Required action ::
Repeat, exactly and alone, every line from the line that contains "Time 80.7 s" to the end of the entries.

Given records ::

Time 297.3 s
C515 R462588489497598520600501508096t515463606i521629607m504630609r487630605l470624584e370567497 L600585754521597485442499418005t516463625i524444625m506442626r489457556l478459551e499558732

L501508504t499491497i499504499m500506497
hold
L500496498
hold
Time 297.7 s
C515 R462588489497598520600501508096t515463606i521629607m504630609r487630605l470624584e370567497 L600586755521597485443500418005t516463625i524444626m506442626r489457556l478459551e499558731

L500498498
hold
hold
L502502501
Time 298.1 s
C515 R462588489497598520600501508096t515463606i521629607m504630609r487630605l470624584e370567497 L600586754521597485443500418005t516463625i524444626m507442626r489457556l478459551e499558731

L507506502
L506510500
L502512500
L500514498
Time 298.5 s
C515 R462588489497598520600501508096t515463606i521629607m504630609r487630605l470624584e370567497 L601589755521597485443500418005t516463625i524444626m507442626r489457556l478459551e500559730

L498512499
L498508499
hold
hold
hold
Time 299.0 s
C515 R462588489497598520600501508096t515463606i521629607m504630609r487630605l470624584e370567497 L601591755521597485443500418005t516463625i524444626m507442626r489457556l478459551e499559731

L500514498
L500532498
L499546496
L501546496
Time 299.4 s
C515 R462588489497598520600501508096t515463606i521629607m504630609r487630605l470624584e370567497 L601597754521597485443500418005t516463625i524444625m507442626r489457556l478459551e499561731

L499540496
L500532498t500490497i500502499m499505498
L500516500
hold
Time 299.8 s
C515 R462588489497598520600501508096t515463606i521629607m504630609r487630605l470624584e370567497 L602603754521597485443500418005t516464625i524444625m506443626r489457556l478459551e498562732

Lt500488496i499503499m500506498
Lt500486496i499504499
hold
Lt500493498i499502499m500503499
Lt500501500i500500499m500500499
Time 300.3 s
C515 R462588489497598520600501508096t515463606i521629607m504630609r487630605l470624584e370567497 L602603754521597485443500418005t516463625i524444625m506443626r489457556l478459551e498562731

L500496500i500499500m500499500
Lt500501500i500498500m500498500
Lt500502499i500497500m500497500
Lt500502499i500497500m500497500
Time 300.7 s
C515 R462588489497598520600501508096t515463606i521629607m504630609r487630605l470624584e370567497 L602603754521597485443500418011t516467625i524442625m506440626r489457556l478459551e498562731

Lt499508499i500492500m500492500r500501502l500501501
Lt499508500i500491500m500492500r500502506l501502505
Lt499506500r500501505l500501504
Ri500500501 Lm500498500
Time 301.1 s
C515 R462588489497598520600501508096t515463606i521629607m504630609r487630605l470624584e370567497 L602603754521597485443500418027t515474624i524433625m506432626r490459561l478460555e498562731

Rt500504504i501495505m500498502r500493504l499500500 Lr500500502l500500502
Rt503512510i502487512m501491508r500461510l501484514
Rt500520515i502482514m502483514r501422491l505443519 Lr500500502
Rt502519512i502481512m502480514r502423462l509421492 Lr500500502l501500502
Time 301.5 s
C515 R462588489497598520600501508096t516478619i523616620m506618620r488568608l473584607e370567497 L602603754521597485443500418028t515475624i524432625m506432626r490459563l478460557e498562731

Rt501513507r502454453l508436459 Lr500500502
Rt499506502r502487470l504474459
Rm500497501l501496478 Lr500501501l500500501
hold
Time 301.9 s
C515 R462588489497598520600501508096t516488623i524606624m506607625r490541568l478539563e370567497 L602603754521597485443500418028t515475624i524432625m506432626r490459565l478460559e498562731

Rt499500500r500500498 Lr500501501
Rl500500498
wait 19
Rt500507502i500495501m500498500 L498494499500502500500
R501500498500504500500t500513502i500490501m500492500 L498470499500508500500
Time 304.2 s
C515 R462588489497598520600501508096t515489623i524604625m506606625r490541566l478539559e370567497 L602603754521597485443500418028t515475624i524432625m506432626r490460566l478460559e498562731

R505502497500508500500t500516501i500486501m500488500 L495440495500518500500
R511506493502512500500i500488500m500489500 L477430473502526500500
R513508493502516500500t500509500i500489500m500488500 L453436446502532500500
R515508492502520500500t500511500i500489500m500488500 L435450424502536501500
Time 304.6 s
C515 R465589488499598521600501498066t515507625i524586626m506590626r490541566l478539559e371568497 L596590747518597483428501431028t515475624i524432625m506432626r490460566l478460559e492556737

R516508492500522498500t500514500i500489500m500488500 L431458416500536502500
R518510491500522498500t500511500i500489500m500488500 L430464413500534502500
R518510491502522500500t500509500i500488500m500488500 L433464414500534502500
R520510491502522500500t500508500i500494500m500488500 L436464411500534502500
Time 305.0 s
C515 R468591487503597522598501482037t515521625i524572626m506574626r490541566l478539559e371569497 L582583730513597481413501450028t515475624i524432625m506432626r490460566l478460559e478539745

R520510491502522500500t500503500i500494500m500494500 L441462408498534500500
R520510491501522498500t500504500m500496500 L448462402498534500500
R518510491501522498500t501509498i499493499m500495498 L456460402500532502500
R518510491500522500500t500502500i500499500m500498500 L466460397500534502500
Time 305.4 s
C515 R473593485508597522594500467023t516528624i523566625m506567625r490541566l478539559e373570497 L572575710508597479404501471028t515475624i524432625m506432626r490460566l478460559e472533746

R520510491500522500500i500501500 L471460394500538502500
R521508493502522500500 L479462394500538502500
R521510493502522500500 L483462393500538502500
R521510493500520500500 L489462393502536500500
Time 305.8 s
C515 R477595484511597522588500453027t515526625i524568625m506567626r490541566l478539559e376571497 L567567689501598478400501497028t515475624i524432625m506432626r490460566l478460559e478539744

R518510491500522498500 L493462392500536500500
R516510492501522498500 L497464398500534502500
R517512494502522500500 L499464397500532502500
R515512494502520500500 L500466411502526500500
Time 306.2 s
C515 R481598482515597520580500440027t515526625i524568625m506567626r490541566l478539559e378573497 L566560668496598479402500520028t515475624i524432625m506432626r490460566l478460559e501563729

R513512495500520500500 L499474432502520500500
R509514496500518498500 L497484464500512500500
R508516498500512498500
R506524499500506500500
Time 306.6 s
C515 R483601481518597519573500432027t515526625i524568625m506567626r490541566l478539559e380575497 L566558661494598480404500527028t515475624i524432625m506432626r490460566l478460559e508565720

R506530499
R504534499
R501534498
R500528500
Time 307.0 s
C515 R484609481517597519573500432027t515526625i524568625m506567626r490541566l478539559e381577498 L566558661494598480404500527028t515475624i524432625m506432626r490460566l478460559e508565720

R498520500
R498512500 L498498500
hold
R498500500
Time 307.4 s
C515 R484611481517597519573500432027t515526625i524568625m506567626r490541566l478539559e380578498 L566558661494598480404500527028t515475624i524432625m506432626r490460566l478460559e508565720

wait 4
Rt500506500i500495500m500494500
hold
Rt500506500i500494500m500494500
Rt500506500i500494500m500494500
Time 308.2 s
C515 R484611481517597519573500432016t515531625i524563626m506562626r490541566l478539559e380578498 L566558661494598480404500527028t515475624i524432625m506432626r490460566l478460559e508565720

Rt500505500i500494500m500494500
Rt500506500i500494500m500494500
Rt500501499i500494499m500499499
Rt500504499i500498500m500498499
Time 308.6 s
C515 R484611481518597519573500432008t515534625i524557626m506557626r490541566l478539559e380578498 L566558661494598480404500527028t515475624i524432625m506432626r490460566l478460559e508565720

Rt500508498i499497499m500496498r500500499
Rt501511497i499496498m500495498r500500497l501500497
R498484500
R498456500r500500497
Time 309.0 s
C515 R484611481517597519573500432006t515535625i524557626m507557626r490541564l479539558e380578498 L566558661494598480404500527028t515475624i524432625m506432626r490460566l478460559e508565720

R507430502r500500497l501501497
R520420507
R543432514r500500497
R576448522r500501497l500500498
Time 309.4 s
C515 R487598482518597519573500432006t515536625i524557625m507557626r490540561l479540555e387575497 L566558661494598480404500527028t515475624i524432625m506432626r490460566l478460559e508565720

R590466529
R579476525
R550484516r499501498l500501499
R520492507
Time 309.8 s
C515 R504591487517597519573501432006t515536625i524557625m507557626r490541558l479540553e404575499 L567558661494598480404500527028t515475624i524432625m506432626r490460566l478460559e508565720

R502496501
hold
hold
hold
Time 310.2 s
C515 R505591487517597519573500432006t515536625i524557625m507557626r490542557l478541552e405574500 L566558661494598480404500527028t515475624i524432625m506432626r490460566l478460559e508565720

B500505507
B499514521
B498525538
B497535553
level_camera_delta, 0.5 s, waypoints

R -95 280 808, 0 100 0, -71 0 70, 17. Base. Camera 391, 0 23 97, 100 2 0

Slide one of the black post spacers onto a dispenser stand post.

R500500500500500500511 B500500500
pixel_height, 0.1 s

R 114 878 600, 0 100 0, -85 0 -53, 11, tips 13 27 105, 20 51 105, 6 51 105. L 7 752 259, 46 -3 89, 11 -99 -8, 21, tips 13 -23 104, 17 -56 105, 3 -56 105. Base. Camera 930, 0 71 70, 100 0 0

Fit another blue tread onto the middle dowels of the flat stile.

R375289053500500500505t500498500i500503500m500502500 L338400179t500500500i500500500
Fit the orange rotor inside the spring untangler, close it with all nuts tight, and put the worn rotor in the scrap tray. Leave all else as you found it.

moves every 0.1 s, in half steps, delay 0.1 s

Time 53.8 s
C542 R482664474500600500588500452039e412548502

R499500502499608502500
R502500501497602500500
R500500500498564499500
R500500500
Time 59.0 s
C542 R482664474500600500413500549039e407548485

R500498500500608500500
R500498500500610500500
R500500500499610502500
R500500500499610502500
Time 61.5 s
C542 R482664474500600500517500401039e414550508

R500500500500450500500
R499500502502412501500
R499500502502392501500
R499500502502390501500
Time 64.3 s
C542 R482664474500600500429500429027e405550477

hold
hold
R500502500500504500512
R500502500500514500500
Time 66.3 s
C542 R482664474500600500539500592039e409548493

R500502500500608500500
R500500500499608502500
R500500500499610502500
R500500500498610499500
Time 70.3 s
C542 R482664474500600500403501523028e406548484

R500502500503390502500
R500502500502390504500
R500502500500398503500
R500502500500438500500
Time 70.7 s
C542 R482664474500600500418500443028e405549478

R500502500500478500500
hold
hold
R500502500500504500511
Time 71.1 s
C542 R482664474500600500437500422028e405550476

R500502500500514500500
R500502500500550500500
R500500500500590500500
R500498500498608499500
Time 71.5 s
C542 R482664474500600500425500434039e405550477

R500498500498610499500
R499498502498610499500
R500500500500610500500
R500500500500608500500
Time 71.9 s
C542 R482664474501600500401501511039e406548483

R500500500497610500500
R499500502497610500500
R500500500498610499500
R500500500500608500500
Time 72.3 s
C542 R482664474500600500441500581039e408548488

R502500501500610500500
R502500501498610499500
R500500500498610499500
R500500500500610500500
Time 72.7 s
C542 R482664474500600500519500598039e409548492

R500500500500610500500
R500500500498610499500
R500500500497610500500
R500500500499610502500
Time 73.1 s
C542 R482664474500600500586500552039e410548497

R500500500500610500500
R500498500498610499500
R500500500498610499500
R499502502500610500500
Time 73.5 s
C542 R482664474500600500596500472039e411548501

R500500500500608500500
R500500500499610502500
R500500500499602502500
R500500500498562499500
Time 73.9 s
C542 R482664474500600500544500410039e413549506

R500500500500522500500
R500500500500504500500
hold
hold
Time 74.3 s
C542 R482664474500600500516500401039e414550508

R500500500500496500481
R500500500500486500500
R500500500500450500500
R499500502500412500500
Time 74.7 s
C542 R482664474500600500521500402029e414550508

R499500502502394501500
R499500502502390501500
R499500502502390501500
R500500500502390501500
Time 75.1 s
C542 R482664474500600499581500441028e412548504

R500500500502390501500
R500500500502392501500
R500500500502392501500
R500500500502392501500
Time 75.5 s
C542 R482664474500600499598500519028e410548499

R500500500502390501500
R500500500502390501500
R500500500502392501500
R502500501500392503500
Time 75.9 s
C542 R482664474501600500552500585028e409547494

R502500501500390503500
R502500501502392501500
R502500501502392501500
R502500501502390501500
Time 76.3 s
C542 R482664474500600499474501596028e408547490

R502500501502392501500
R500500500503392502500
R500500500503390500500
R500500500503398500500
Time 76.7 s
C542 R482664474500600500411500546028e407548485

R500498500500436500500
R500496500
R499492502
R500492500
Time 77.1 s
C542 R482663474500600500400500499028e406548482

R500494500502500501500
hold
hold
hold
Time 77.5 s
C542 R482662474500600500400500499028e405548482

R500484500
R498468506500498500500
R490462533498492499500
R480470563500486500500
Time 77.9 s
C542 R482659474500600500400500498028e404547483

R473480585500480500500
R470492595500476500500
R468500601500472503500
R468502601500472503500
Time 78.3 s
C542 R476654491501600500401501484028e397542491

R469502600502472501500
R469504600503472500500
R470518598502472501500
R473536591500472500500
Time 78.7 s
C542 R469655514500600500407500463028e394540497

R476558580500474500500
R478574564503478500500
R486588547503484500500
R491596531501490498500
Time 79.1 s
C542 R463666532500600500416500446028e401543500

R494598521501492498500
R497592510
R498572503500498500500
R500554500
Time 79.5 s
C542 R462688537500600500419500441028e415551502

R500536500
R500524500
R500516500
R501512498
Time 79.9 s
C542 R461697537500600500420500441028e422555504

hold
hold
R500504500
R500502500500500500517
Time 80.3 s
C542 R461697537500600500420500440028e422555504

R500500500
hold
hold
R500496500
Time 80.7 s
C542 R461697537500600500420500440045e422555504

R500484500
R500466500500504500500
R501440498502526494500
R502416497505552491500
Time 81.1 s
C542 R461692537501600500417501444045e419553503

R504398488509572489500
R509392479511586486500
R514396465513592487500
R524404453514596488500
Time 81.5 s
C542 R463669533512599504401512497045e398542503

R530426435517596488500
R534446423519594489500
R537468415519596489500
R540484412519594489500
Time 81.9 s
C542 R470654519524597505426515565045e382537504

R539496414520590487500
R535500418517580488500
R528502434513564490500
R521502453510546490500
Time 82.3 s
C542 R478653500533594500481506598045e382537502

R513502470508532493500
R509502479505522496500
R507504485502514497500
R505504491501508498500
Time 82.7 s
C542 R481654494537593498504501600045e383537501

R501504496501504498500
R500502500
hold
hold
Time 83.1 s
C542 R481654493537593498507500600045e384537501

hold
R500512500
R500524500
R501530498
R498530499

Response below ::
Time 80.7 s
C542 R461697537500600500420500440045e422555504

R500484500
R500466500500504500500
R501440498502526494500
R502416497505552491500
Time 81.1 s
C542 R461692537501600500417501444045e419553503

R504398488509572489500
R509392479511586486500
R514396465513592487500
R524404453514596488500
Time 81.5 s
C542 R463669533512599504401512497045e398542503

R530426435517596488500
R534446423519594489500
R537468415519596489500
R540484412519594489500
Time 81.9 s
C542 R470654519524597505426515565045e382537504

R539496414520590487500
R535500418517580488500
R528502434513564490500
R521502453510546490500
Time 82.3 s
C542 R478653500533594500481506598045e382537502

R513502470508532493500
R509502479505522496500
R507504485502514497500
R505504491501508498500
Time 82.7 s
C542 R481654494537593498504501600045e383537501

R501504496501504498500
R500502500
hold
hold
Time 83.1 s
C542 R481654493537593498507500600045e384537501

hold
R500512500
R500524500
R501530498
R498530499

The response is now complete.